В отдалении полегли коровы на берегу и жевали свою жвачку. Только бык понуро стоял и смотрел за реку. Там ему мерещились новые, прекрасные пастбища…
Вспоминались Викентию прошедшие времена, та его жизнь, которой уже нет, те люди, родные и близкие, которых уже давно нет. А он ездит к ним, и мерещатся ему знакомые голоса. Вот как было.
— Чего это у тебя в котомке-то? — спросила бабка Дарья?
— Да куски, бабушка, — отвечала побираха.
И вот моется она в бане, скребется, и неохота ей выходить оттуда. Да уж Дарья пришла за ней и рубаху ей свою старую, но чистую, принесла.
— Вымылась ли?
— Ой, спасибо тебе, Дарьюшка. Бог тебя помилует. Уж вымылася, уж как напарилася. Все косточки-то мои отмякли. — И вдруг реветь.
— Что ты, Матрена, господь с тобой.
И Дарья осветила фонарем женщину, почуяв неладное.
— Ой, не свети ты на меня!
— Да ведь ты баба, не старуха.
— Не старуха я.
— Да брюхатая.
— Из-за куска хлеба я, не суди, — едва слышно сказала та.
— Где и глаза-то у меня подевались, — пробормотала бабка Дарья. — Понеси леший старую! Полно, Матрена, бери рубаху-то.
— Куда мне теперь? Утопиться только.
— Одевайся.
— Куда мне теперь?
Вот какое дело тут приключилось.
— Ну дак что, живи, — говорит Дарья, — у нас в прирубе. Все равно пустой. Ваня там жил с Марфушей, а теперь ты живи. Ваня-то на войне у нас…
И все тут чисто особенной чистотой природы, Викентий видит избы, залитые солнцем и которых теперь уже нет, свезены на дрова, дорогу, подслеповатые баньки; степенных мужиков с бородами и неспешными движениями. Их уж тоже давно нет. И баб он видит, наклонившихся в работе да так и застывших навек.
Он не знает, что его гонит каждое лето на эту кроху земли, где нет уж у него никого и ничего, кроме двух могил на кладбище. И он приезжает в эту деревню, будто домой из долгой командировки. Но уж многие тут не знают его молодые, и он многих не знает. Но дорога и знакомые елки за деревней остались, и каждая излучина реки, и куст ольховый узнают его молча и принимают как своего. И он им говорит безмолвно «Узнаю, все тут узнаю. Все на месте».
А может быть, он для того и бывает здесь, чтобы узнать, на месте ли все, как он оставил когда-то, все дорогое, что привык считать своим.

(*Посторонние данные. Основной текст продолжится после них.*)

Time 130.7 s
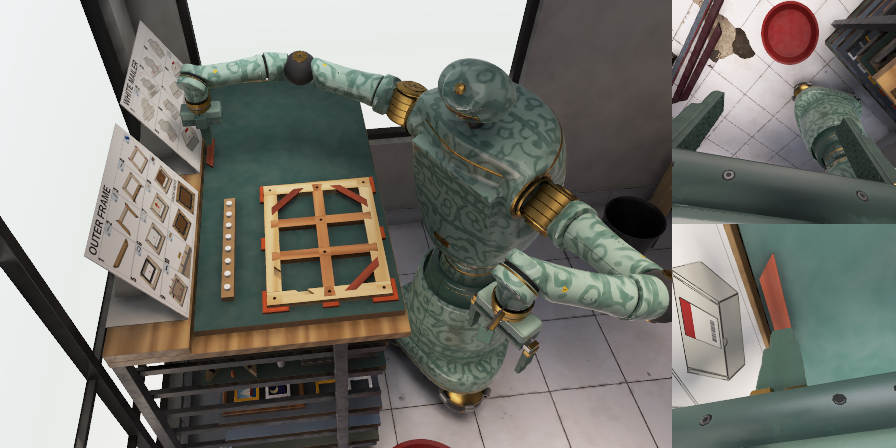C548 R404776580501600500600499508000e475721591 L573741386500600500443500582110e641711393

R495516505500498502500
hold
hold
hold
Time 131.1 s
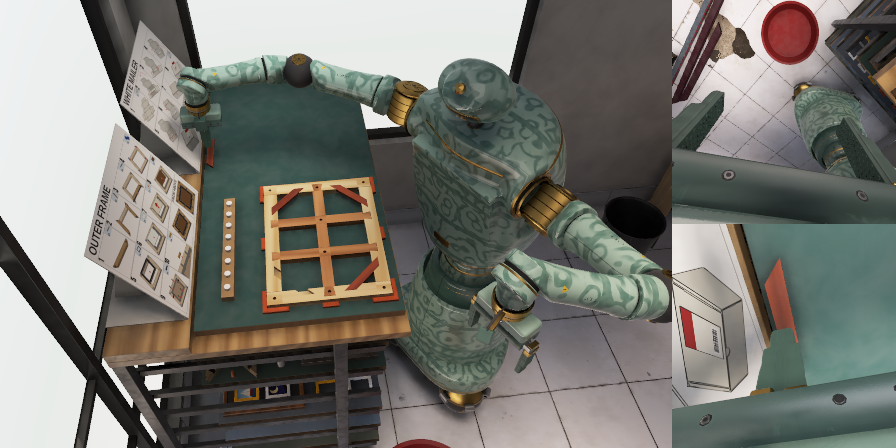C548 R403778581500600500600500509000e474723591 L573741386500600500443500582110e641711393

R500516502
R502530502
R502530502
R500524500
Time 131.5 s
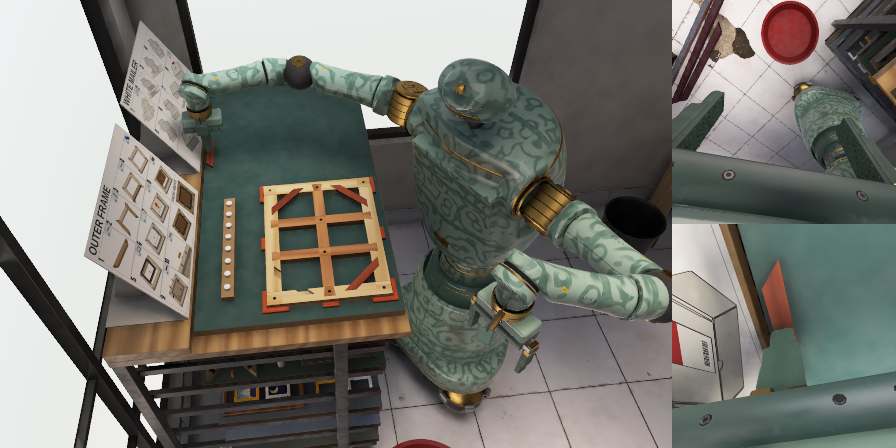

Ведь мало на свете мест, которые считаешь своими. А у него оно и вовсе одно-единственное место, где он впервые научился ходить, испытал и обиду и радость, страх и любовь, впервые увидел восход и заход солнца. Это место — его деревня, застывшая однажды в его детском воображении. То это лето с рекой и купаньем, то зима, с тихим снегом, то осень с чудом осенним, падающими листьями.
И вот он отдалился от всего этого на полжизни. И думает, если умирать, то там, где родился: там следует терять мир, где ты его обрел. Ибо последнее, что ты должен увидеть перед смертью — свою родину…
Никто не отнимет у него то лето. Он и теперь помнит, как бабы грабили сено в наволоке, а он сидел на берегу и чуть не плакал от жары. Оводы липли к потному телу, жесткие кузнечики сигали над ним. Бабы ходили в лаптях, им было не колко. А он босиком.